What ancient people had built this place? Why had he never even heard mention of such an obviously primeval ruin beneath the city? Oridos was indeed old, but this seemed older still. Thijis shook his head and filed it under the increasingly long list of things he didn't understand. The history of this city was a massive blank space, an empty shelf. If he survived to retirement, maybe he'd write a book.

The hole turned out to be a breach leading into a newer, but still ancient crawlspace made of granite block, which in turn led downward at an easy grade. He thought they were heading roughly south, toward the Inner Sea, but he might easily have gotten turned around in the pathless depths. The crawlspace was wide enough to move easily but not high enough to walk in, so they were forced to go along at a bent shuffle.

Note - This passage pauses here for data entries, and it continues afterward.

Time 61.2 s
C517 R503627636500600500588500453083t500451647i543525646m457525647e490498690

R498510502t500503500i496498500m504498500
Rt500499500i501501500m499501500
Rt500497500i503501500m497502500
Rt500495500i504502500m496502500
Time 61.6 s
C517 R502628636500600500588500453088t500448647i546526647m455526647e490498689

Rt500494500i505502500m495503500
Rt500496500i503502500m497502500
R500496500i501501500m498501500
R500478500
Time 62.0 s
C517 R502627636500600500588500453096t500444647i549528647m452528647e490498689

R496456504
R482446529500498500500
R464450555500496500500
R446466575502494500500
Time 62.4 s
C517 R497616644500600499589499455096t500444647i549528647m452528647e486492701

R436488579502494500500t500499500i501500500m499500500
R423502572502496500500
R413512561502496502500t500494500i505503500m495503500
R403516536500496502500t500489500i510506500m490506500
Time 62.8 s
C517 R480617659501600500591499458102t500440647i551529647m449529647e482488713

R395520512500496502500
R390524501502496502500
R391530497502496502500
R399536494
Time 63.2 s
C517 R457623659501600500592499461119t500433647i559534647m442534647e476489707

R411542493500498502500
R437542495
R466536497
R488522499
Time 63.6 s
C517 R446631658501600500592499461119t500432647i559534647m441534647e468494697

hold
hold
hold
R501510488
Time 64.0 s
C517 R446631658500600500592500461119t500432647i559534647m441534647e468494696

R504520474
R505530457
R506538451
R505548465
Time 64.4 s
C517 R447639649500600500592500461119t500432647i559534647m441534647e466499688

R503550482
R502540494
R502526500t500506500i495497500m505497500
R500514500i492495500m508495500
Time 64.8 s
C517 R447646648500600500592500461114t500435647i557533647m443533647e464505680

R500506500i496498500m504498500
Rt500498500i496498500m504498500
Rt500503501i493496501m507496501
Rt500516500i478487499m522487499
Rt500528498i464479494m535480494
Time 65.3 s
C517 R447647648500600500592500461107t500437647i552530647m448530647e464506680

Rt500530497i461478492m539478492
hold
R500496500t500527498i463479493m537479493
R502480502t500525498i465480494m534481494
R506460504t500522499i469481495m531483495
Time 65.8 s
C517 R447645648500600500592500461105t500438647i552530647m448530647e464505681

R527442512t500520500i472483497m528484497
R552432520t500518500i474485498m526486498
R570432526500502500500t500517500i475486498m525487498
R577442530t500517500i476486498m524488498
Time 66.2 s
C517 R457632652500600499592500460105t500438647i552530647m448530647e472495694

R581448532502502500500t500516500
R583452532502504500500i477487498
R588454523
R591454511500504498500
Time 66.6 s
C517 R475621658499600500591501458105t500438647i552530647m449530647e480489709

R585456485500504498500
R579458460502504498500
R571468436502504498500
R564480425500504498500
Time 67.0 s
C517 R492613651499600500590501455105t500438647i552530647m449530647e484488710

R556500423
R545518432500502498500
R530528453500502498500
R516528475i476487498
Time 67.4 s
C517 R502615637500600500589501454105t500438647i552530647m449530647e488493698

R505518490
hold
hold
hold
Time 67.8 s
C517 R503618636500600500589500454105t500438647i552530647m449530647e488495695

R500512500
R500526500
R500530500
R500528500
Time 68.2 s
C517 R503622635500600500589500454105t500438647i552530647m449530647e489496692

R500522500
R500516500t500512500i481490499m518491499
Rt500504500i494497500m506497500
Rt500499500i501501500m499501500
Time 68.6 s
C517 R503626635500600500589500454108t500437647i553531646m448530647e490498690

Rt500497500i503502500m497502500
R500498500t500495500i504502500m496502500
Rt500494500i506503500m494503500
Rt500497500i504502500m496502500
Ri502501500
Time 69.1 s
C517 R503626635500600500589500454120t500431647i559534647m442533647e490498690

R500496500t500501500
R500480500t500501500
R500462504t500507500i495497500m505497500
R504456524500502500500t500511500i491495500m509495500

"What was this? A breathing shaft of some kind?" Thijis asked. Helg did not respond, only beckoning again. Thijis grimaced and followed.

He must have been correct, because eventually the floor of the shaft dipped to form a shallow basin with a grate at its bottom before continuing on into the darkness. An air shaft.

Helg opened it easily. There was no rust on its hinges. Looking up at Thijis over the now gaping hole into a black space below, he beckoned again. It took a moment for Irik to figure out that he was asking for the lantern. Yes, Irik, give the crazed murderer your only light and let him leave you alone in the black beneath the city. He had a momentary vision of himself crawling lost below Oridos for the rest of his natural life. He'd gone this far, however, and it seemed best to go with that decision.

He handed Helg the lantern and watched as the scrawny doktor lowered it through the hole, looked around briefly, and then hopped through.

Thijis gripped the rim of the grate and looked downward to find Helg looking up at him, beckoning again. Yes, yes.

The drop was less than ten feet, but it hurt. Helg seemed to have made it without complaint. Thijis followed as the old man led the way through a small chamber adjoining a larger through a square archway.